Bundesweiter Warntag 2020 am 10. September

25. August 2020 / Aktuell

Featured image for "Bundesweiter Warntag 2020 am 10. September"

Am Warntag 2020, dem 10. September, wird pünktlich um 11.00 Uhr erstmals seit der Wiedervereinigung ein bundesweiter Probealarm durchgeführt. Dabei kommen alle vorhandenen Warnmöglichkeiten wie Radio, Fernsehen, soziale Medien, Warn-App NINA, Sirenen, Lautsprecherwagen und digitale Werbetafeln zum Einsatz.

In einer Innenministerkonferenz wurde beschlossen, den bundesweiten Warntag ab dem Jahr 2020 jährlich an jedem zweiten Donnerstag im September durchzuführen. Die Akzeptanz und das Wissen um die Warnung der Bevölkerung in Notlagen erhöhen – das ist das Ziel des Warntags 2020. Die Wichtigkeit und Aktualität des Themas zeigt sich dieses Jahr mehr denn je durch die Entwicklung des Corona-Virus. Zur Warnung und Information der Bevölkerung nutzen Bund, Länder und Kommunen alle verfügbaren Kommunikationskanäle.

Das vom BBK betriebene Modulare Warnsystem und die Warn-App NINA stellen Warnungen und Informationen der zuständigen Behörden wie der Gesundheitsministerien von Bund und Ländern bereit. Bund und Länder bereiten den bundesweiten Warntag in Abstimmung mit kommunalen Vertretern gemeinsam vor. Zuständig sind auf Bundesebene das BBK und auf Landesebene die jeweiligen Innenministerien. Auf Ebene der Kommunen sind in der Regel die für den Katastrophenschutz zuständigen Behörden verantwortlich.

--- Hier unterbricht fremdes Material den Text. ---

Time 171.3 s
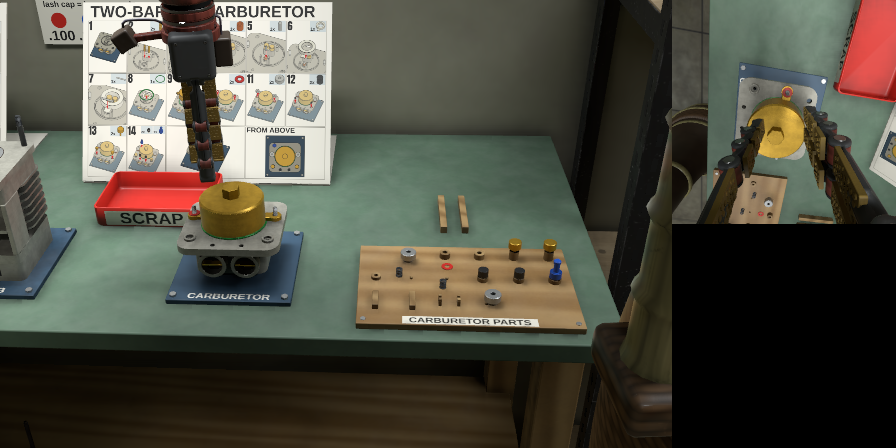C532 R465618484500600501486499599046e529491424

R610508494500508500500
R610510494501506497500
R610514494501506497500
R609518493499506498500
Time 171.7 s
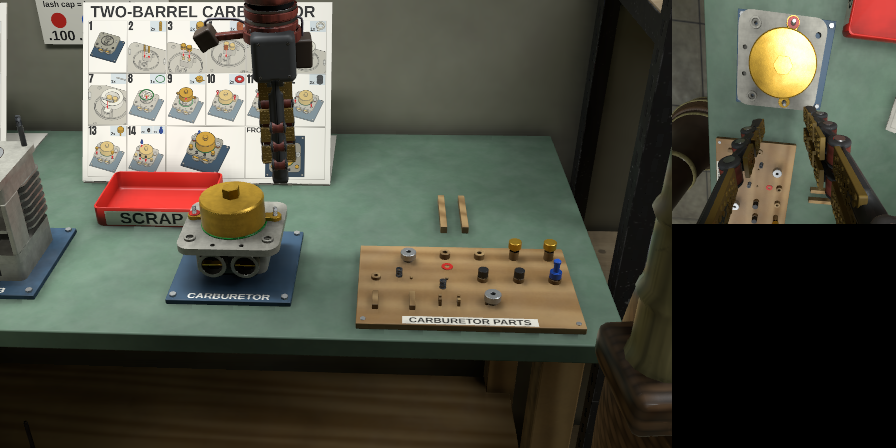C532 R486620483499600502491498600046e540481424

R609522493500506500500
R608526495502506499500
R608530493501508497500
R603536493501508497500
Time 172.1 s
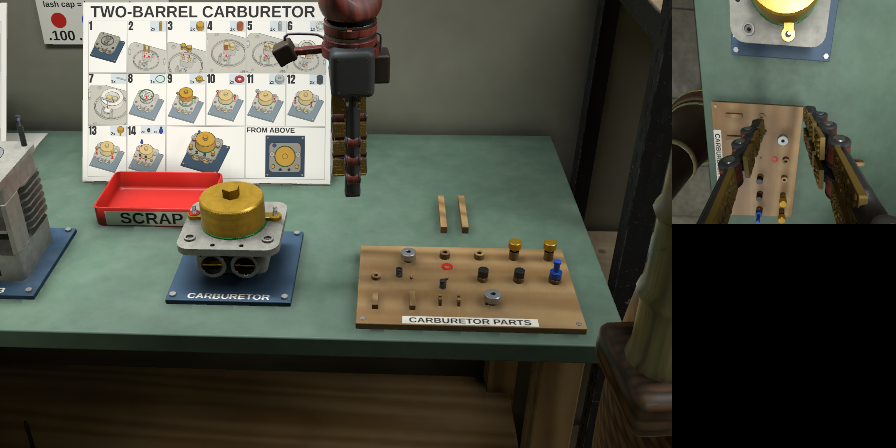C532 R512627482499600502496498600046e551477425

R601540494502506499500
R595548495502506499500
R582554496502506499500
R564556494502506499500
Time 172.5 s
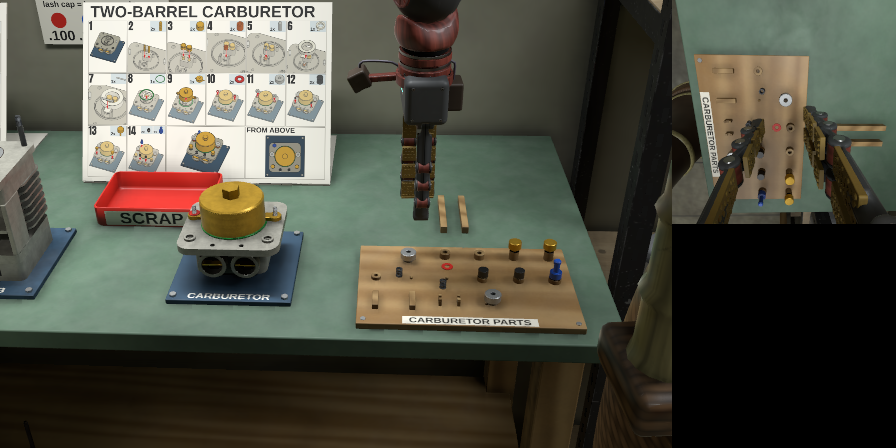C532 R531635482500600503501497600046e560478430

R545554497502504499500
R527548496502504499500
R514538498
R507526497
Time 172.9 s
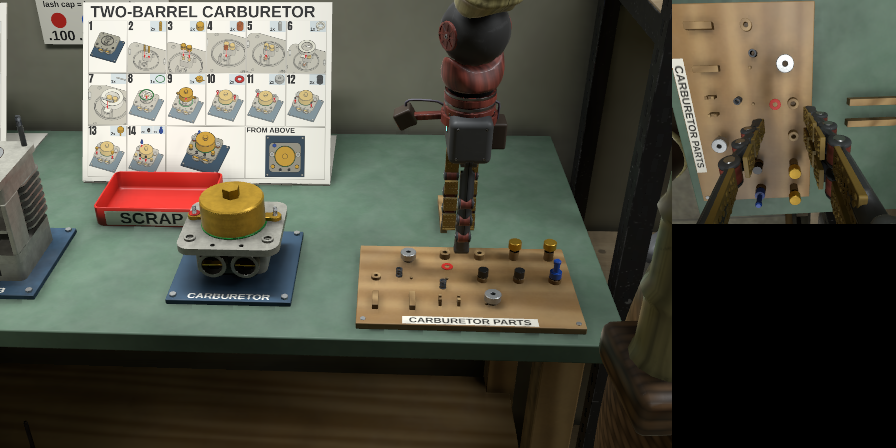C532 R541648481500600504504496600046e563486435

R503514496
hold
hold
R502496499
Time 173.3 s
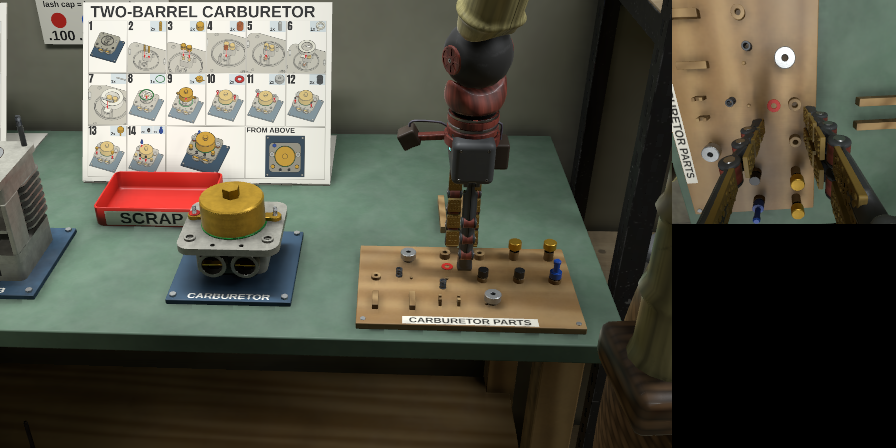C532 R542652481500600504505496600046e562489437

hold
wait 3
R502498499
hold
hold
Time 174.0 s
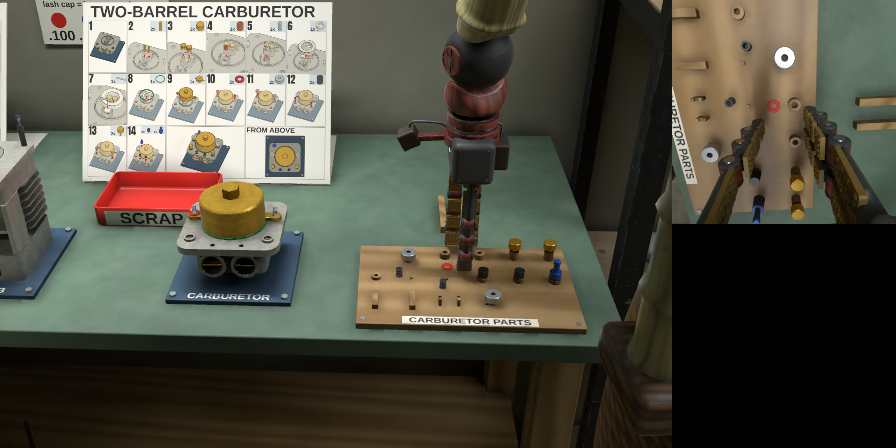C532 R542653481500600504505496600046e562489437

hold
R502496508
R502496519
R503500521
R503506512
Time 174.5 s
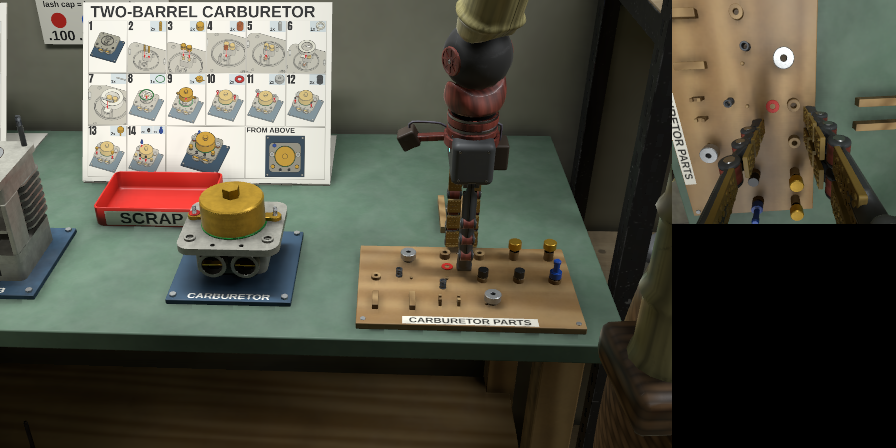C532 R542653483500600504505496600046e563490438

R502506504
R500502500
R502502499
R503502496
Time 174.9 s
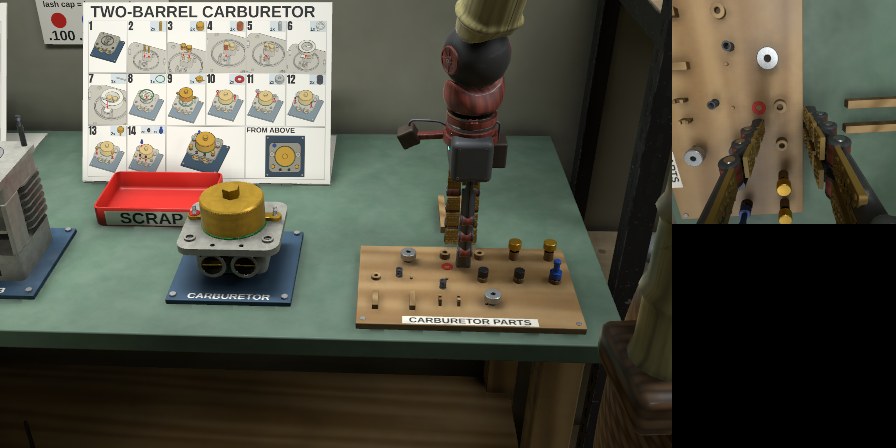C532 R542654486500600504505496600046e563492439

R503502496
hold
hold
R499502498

Wie der Warntag 2020 abläuft

Pünktlich um 11 Uhr werden am Warntag 2020, dem 10. September, zeitgleich in allen 16 Bundesländern in den Landkreisen und in den Kommunen mit einem Probealarm Warnmittel wie Sirenen und Lautsprecherwagen ausgelöst. Zudem wird mit der Warn-App NINA (Notfall-Informations- und Nachrichten-App des Bundes) eine Probewarnmeldung versendet. Mit jeder Warnung erhalten Sie Empfehlungen, was Sie zu Ihrem Schutz tun können oder wo Sie weitere Informationen erhalten.

Warn-App NINA

Die Abkürzung NINA steht für „Notfall-Informations- und Nachrichten-App“, eine Warn-App für Smartphones (Android und iOS), die vom Bundesamt für Bevölkerungsschutz entwickelt und 2015 auf der INTERSCHUTZ in Hannover erstmals präsentiert wurde. Die App informiert Nutzerinnen und Nutzer per Push-Nachricht über Gefahren wie Naturgefahren, gefährliche Wetterlagen, Stromausfälle, aber auch Verkehrsstörungen oder Unfälle in Chemiebetrieben. Die App steht kostenlos zur Verfügung.